Revealing the Human Catalogue: Eight-year effort to catalogue human genetic variation comes to an end

The 1000 Genomes Project sampled DNA from diverse human populations from around the world. Image courtesy of Mark Gerstein.

Four to five million — that is roughly the number of sites at which your DNA differs from that of any other human. Yet you can both talk, breathe, digest your food, and read this article. With all of the variation comes potential for harm. So how are we all alive and (mostly) healthy?

The 1000 Genomes Project — an effort launched in 2008 to catalogue human genetic variation — sought to answer this question by establishing a relationship between genes and disease. At the project’s completion, researchers have sequenced 2,504 genomes, or complete sets of a person’s DNA, from 26 human populations around the world.
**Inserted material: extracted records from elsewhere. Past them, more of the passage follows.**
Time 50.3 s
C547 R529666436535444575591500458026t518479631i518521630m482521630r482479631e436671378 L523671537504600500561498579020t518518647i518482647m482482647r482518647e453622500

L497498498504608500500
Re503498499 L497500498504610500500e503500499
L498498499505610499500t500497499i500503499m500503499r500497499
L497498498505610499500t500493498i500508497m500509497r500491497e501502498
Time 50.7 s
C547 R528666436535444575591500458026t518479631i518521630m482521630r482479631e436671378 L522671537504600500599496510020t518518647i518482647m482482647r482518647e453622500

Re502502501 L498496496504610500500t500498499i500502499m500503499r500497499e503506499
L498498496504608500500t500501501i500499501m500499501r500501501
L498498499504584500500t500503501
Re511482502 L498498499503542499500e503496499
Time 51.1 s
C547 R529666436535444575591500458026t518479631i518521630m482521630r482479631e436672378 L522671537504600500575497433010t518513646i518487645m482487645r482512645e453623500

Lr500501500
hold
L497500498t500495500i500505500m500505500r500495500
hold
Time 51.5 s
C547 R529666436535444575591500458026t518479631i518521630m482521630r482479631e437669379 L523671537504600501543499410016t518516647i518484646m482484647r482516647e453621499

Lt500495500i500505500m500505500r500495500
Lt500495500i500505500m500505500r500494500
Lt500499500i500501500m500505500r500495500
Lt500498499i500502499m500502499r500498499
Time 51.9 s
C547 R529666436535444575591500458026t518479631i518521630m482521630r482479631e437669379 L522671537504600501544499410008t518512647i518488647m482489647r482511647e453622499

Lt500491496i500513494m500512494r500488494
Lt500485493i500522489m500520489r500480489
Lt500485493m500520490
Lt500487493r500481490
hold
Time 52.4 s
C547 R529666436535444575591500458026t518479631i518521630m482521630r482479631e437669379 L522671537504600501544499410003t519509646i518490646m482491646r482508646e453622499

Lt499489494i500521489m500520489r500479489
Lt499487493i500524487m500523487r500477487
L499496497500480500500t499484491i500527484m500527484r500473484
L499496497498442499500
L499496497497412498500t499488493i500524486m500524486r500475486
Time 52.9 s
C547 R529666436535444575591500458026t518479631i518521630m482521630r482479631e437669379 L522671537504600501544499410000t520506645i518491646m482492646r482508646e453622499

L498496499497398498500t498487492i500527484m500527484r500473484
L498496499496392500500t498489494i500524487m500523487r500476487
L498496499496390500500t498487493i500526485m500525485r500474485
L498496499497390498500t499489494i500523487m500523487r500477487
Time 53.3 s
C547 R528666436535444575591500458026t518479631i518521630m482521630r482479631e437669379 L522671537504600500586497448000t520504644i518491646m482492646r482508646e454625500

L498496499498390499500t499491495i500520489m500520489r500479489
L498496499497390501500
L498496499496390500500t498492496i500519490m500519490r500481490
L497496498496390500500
Before biologists can make a clear association between gene and disease, they must understand genome variation in healthy people. “If you only have a healthy person and a sick person, you can think every change is deleterious, and that’s not true. Most of the changes in the genome are innocuous,” said Mark Gerstein, Yale professor of biomedical informatics and one of the researchers involved in analyzing the project data.

The 1000 Genomes Project found that an average human genome differs from a reference genome at 4.1 million to 5.0 million sites. Most of the variants found in a given genome are common: Between 96 and 99 percent of a person’s genomic variations were found in more than 0.5 percent of all the people sequenced. The more common a variant is, the less likely it is to be seriously harmful. “If it has survived in the human population this long, it is probably not deleterious,” Gerstein said.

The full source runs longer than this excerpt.